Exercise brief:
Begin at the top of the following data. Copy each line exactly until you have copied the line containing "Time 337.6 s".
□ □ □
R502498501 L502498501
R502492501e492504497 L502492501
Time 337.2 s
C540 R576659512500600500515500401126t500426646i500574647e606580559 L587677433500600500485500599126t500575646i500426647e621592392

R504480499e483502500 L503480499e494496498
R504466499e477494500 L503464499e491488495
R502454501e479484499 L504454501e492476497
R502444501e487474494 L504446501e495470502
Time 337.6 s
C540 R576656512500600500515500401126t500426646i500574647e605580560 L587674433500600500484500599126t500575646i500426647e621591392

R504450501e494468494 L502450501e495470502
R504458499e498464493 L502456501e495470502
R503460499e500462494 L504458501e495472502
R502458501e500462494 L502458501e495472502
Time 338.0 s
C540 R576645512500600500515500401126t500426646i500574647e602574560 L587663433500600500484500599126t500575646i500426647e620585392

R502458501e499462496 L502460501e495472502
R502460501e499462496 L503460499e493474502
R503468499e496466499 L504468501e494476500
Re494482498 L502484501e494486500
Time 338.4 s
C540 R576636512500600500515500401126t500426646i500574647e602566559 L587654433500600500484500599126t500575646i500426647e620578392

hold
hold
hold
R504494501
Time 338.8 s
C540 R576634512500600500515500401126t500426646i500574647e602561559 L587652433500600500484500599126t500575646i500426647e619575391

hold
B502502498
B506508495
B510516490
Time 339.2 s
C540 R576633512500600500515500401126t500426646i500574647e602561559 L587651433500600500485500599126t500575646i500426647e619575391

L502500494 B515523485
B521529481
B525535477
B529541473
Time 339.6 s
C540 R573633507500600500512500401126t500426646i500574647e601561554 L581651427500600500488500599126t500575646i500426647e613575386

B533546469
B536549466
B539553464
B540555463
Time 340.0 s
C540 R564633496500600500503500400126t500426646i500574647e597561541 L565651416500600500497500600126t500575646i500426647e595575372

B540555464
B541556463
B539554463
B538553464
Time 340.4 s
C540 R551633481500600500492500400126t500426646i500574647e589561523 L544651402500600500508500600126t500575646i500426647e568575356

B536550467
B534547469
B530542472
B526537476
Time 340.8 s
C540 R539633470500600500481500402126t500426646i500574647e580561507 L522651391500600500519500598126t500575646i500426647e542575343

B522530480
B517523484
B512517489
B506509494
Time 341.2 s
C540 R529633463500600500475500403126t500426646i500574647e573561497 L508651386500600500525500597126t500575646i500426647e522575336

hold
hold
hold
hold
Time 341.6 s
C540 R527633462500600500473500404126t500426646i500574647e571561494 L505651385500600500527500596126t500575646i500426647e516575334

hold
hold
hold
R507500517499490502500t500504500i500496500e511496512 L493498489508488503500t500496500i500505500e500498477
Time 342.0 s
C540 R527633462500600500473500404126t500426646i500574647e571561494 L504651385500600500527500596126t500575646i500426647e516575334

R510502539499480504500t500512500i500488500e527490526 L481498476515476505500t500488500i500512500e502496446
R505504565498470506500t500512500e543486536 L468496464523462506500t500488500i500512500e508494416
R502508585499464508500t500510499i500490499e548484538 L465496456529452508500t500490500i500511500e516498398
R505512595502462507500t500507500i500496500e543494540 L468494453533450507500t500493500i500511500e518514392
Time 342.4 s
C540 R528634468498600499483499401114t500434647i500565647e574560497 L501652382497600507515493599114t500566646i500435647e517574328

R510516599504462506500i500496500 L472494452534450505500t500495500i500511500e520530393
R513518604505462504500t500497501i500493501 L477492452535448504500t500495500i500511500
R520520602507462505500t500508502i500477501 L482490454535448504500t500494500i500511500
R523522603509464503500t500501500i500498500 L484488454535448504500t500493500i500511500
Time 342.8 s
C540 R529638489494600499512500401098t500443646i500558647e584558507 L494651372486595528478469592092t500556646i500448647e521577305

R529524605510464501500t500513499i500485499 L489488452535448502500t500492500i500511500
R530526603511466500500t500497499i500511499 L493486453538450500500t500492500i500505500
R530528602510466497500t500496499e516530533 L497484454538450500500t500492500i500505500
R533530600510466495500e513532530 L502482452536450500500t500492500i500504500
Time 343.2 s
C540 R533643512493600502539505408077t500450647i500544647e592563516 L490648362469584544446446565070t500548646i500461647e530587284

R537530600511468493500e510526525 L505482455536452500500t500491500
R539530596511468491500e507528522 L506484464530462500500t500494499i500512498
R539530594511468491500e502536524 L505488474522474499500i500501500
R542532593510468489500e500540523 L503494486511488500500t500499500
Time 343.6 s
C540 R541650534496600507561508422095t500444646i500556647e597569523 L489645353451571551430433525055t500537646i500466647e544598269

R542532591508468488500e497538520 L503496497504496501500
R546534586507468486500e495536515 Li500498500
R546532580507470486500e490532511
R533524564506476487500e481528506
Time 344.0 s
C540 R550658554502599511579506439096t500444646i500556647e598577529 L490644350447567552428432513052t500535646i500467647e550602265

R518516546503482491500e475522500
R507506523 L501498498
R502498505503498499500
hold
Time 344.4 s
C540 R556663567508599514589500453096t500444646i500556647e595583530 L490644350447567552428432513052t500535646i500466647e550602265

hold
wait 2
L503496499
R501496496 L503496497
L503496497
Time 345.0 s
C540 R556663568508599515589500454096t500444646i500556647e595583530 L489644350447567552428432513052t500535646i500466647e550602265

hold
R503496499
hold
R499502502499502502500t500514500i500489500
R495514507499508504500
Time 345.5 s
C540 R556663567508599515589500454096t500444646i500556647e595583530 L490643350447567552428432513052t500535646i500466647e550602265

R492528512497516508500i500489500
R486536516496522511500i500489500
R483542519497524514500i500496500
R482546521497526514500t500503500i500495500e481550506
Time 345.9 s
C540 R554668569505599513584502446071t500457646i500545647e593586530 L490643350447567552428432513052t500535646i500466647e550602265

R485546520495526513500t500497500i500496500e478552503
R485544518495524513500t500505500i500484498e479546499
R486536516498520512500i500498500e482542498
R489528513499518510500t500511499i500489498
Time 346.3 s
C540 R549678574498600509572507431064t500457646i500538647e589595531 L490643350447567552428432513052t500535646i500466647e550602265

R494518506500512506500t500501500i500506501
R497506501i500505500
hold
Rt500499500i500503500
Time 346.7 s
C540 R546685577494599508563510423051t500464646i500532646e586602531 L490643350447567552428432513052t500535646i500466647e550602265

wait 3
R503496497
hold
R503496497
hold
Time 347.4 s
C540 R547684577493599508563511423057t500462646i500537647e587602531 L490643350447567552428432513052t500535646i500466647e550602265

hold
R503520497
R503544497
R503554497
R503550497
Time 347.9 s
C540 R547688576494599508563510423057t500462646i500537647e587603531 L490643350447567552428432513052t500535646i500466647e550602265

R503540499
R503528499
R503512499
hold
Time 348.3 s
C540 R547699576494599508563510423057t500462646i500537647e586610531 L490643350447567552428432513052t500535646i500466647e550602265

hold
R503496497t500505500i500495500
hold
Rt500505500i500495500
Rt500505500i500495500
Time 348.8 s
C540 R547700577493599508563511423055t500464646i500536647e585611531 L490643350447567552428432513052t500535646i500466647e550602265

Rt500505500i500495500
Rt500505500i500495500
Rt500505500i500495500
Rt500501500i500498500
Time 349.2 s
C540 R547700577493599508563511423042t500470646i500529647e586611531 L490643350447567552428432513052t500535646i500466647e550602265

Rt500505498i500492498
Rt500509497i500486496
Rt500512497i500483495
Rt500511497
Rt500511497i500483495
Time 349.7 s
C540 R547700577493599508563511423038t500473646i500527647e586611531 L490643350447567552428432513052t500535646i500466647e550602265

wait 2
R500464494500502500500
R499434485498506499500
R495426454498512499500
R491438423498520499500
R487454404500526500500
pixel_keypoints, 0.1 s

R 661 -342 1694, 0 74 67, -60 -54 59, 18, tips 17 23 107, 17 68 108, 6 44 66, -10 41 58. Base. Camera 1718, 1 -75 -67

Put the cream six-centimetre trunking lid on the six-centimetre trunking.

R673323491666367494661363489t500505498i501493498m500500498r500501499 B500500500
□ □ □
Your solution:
R502498501 L502498501
R502492501e492504497 L502492501
Time 337.2 s
C540 R576659512500600500515500401126t500426646i500574647e606580559 L587677433500600500485500599126t500575646i500426647e621592392

R504480499e483502500 L503480499e494496498
R504466499e477494500 L503464499e491488495
R502454501e479484499 L504454501e492476497
R502444501e487474494 L504446501e495470502
Time 337.6 s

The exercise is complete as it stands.